Dann war die Verbindung hergestellt.
    Eine rauchige Frauenstimme sagte: „Sono
le diciotto meno cinque.“ (Es ist fünf Minuten vor 18 Uhr.)
    „Alles klar, Signora (meine Dame)“, sagte Toni zu der Tonbandstimme. „Weiter so, bitte! Tagelang! Jede Minute
interessiert uns die italienische Zeit, hahaha! Nicht aufhören, also!“
    Er legte den Hörer neben den Apparat.
    Die beiden Übeltäter sahen sich an.
    „Niemand“, sagte Ottmar grinsend, „kann
dem lieben Fräulein Dettl verbieten, tagelang der römischen Zeitansage zu
lauschen — obschon das recht teuer wird, wie?“
    „Dein Alter hat über den Daumen
kalkuliert: da kommen einige Tausender zusammen, bis die Dettl aus dem
Krankenhaus zurück ist.“
    „Teure Telefonrechnung.“
    „Für nichts!“
    „Scheint ein typischer Racheakt der
lieben Bärbel Zonker zu sein, von der wir ja wissen, wie gespannt ihr
Verhältnis zu der Dettl war — und nun wieder ist.“
    „Die arme Bärbel“, grinste Toni. „Sie
wirkt so lieb.“
    „Wie man sich doch täuschen kann!“
    Aus dem Hörer drang die rauchige
Frauenstimme. Sie verkündete, es sei jetzt eine Minute vor sechs. Aber das
interessierte die beiden Halunken einen Dreck. Sie hatten anderes zu tun.

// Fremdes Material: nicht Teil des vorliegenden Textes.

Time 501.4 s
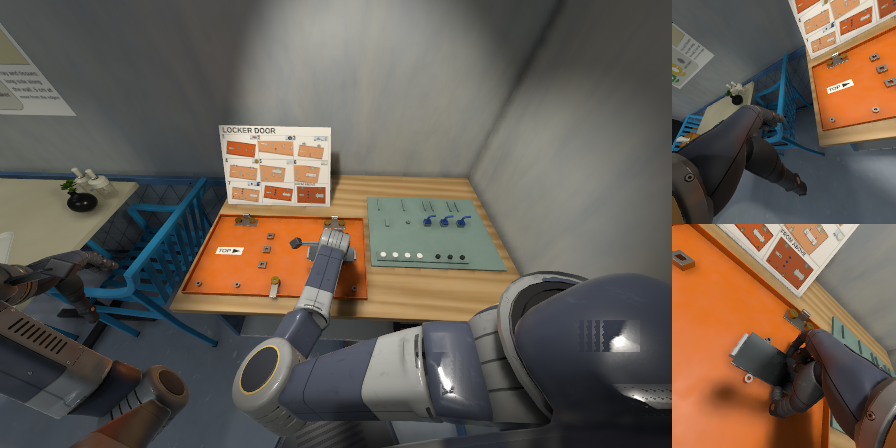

    Sorgfältig entfernten sie mit Messer
und Schraubenzieher Kitt und Glasreste aus dem Fensterrahmen. Der Abfall
landete in einer Plastiktüte.
    Sie kletterten ins Freie, schlossen den
Fensterrahmen und riegelten ihn fest. Die mitgebrachte Scheibe wurde eingepaßt.

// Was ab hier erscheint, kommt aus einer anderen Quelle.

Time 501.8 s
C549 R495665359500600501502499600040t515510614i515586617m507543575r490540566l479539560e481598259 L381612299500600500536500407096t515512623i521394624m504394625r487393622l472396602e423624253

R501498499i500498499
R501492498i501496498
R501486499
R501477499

Während Toni sie festhielt, strich Ottmar den Fensterkitt ins Geviert. Er
stellte sich geschickt an und hinterließ keine verräterischen Spuren.

    Die Scheibe saß fest. Unten am Rahmen
drückte Toni ein kleines Papierröllchen in den Kitt.

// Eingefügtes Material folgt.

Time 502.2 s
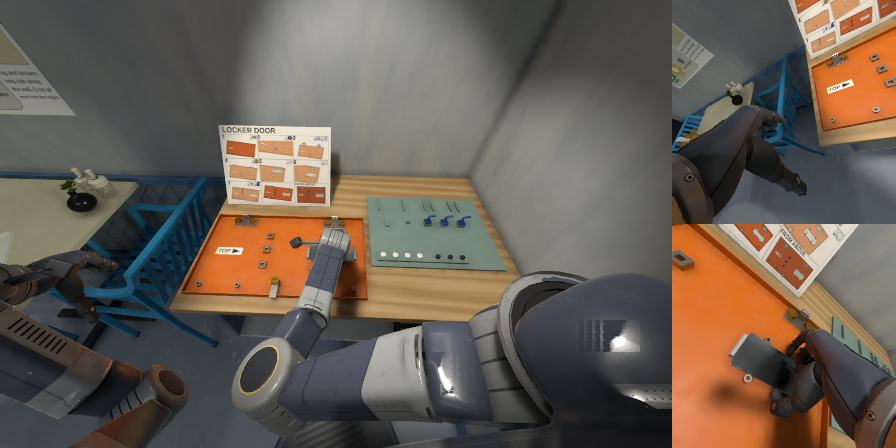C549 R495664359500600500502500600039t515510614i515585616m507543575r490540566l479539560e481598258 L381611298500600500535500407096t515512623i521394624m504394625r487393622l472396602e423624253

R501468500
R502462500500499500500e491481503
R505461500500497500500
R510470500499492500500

     „Der Kitt ist natürlich noch frisch.
Das braucht seine Zeit, bis der hart wird“, sagte Ottmar.
    Über dem Röllchen strich Toni den Kitt
glatt.
    Aus der Farbtube preßte er winzige
Mengen auf seinen Zeigefinger. Damit bestrich er den Kitt. Als er fertig war,
sah man nicht mehr, daß es sich um frischen Kitt handelte.
    „Aber die Farbe ist zu sauber“,
nörgelte Ottmar.
    Vom Fensterbrett kehrte er sich Staub
auf den Handteller. Damit bestäubte er die Farbe.
    „Jetzt stimmt’s!“
    „Sieht nicht aus wie neu, sondern wie
gehabt.“
    Grinsend klopften sie sich gegenseitig
auf die Schultern. Dann räumten sie ihre Werkzeuge zusammen. Auch die alte
Scheibe vergaßen sie nicht.
    Auf dem Rückweg zum Motorrad wurden sie
von niemandem bemerkt.
    In dem kleinen Backsteinhaus der
Biologielehrerin Dettl verkündete die Tonbandstimme einer Römerin unentwegt
italienische Zeit.
    „Wir sollten mal wieder zum Briefkasten
fahren“, rief Toni seinem Komplizen ins Ohr, als sie stadtwärts fuhren. „Könnte
ja sein, der Strickleitertyp hat gezahlt.“
    „Gute Idee!“
    Wenig später fischten sie den Umschlag
mit dem Lösegeld hinter dem Briefkasten hervor.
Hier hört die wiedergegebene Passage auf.